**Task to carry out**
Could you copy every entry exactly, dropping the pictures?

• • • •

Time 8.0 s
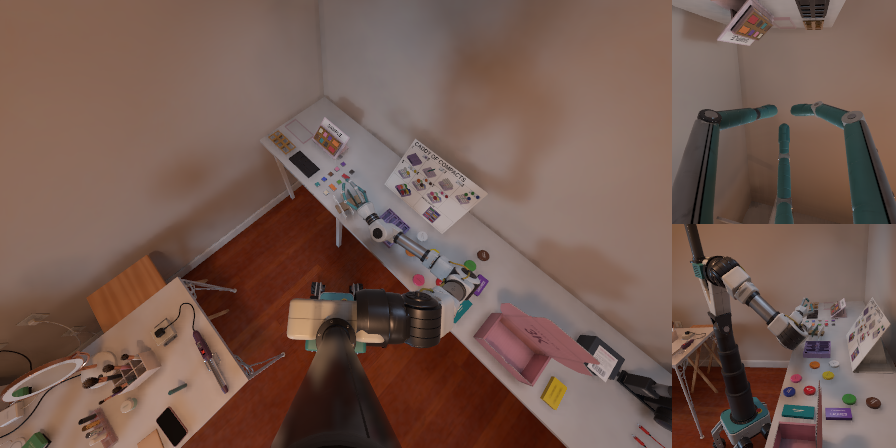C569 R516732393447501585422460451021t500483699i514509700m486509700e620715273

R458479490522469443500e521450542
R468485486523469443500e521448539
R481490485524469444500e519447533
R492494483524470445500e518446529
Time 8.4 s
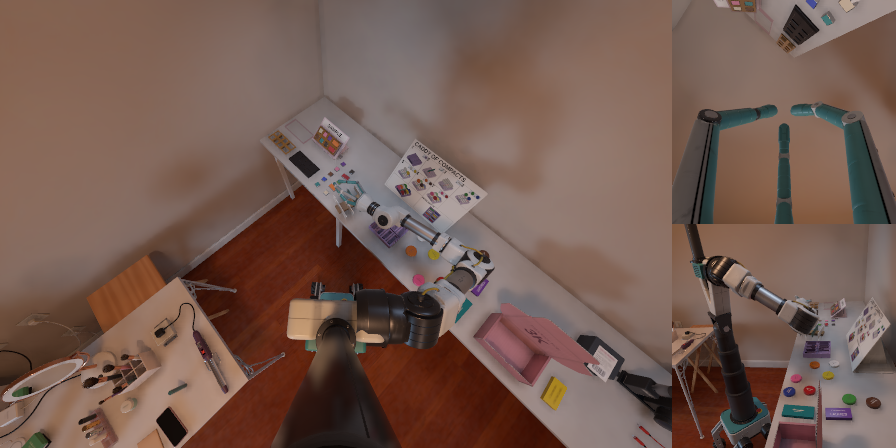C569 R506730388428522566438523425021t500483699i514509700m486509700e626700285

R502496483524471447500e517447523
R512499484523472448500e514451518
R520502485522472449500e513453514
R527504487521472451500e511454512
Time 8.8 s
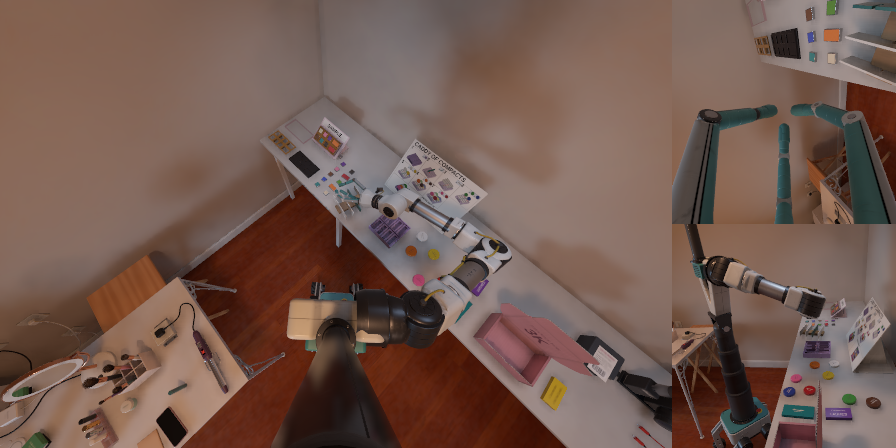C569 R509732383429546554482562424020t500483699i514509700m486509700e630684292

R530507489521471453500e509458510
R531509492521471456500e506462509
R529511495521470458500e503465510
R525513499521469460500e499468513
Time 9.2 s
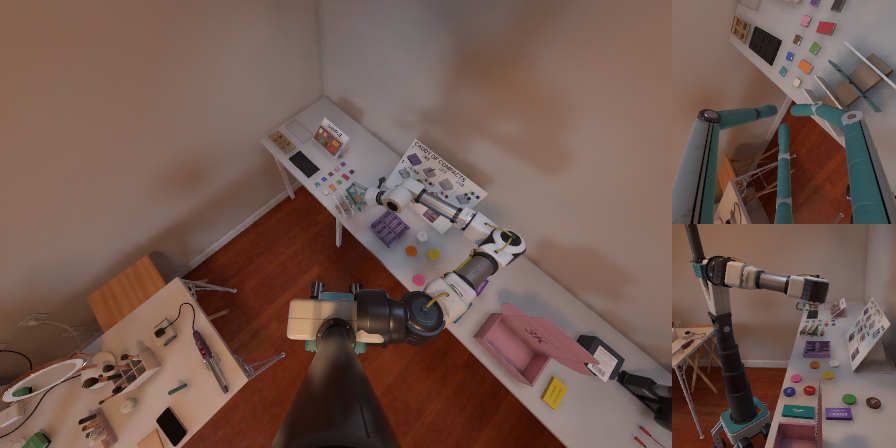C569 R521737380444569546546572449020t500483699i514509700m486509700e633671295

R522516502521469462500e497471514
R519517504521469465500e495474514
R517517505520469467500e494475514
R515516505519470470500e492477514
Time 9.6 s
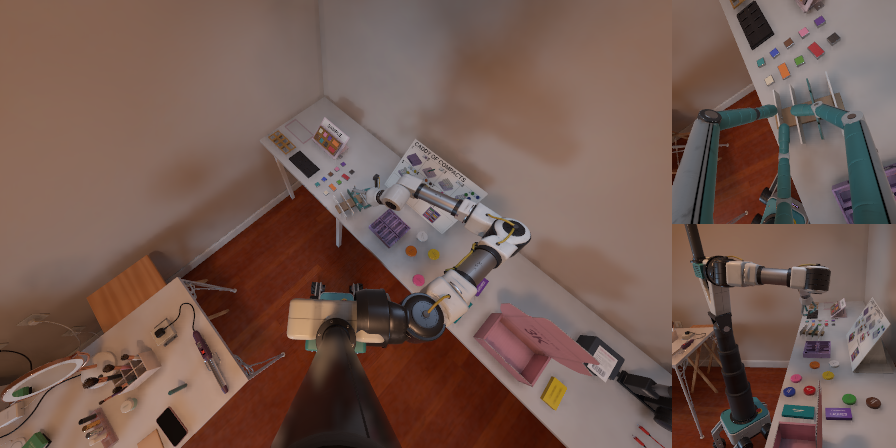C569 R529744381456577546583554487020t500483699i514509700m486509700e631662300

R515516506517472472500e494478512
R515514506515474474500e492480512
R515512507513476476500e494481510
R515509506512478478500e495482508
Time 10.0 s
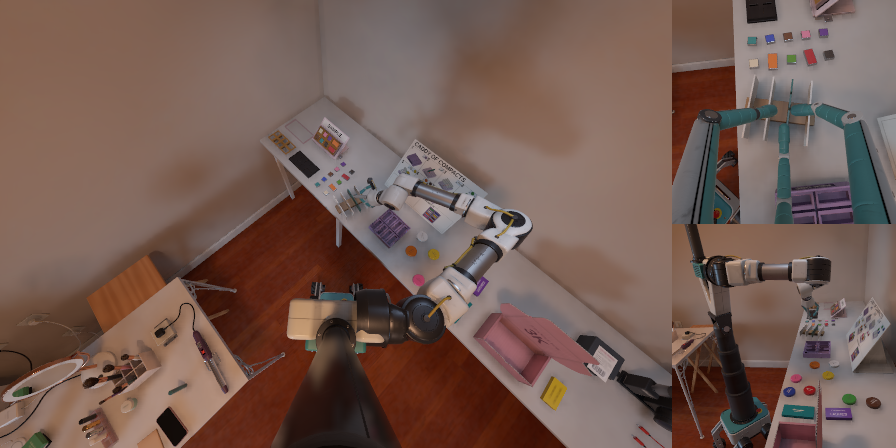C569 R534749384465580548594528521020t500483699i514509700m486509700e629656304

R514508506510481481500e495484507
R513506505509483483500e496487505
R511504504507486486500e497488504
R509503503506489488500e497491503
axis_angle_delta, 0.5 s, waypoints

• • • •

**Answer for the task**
Time 8.0 s
C569 R516732393447501585422460451021t500483699i514509700m486509700e620715273

R458479490522469443500e521450542
R468485486523469443500e521448539
R481490485524469444500e519447533
R492494483524470445500e518446529
Time 8.4 s
C569 R506730388428522566438523425021t500483699i514509700m486509700e626700285

R502496483524471447500e517447523
R512499484523472448500e514451518
R520502485522472449500e513453514
R527504487521472451500e511454512
Time 8.8 s
C569 R509732383429546554482562424020t500483699i514509700m486509700e630684292

R530507489521471453500e509458510
R531509492521471456500e506462509
R529511495521470458500e503465510
R525513499521469460500e499468513
Time 9.2 s
C569 R521737380444569546546572449020t500483699i514509700m486509700e633671295

R522516502521469462500e497471514
R519517504521469465500e495474514
R517517505520469467500e494475514
R515516505519470470500e492477514
Time 9.6 s
C569 R529744381456577546583554487020t500483699i514509700m486509700e631662300

R515516506517472472500e494478512
R515514506515474474500e492480512
R515512507513476476500e494481510
R515509506512478478500e495482508
Time 10.0 s
C569 R534749384465580548594528521020t500483699i514509700m486509700e629656304

R514508506510481481500e495484507
R513506505509483483500e496487505
R511504504507486486500e497488504
R509503503506489488500e497491503
axis_angle_delta, 0.5 s, waypoints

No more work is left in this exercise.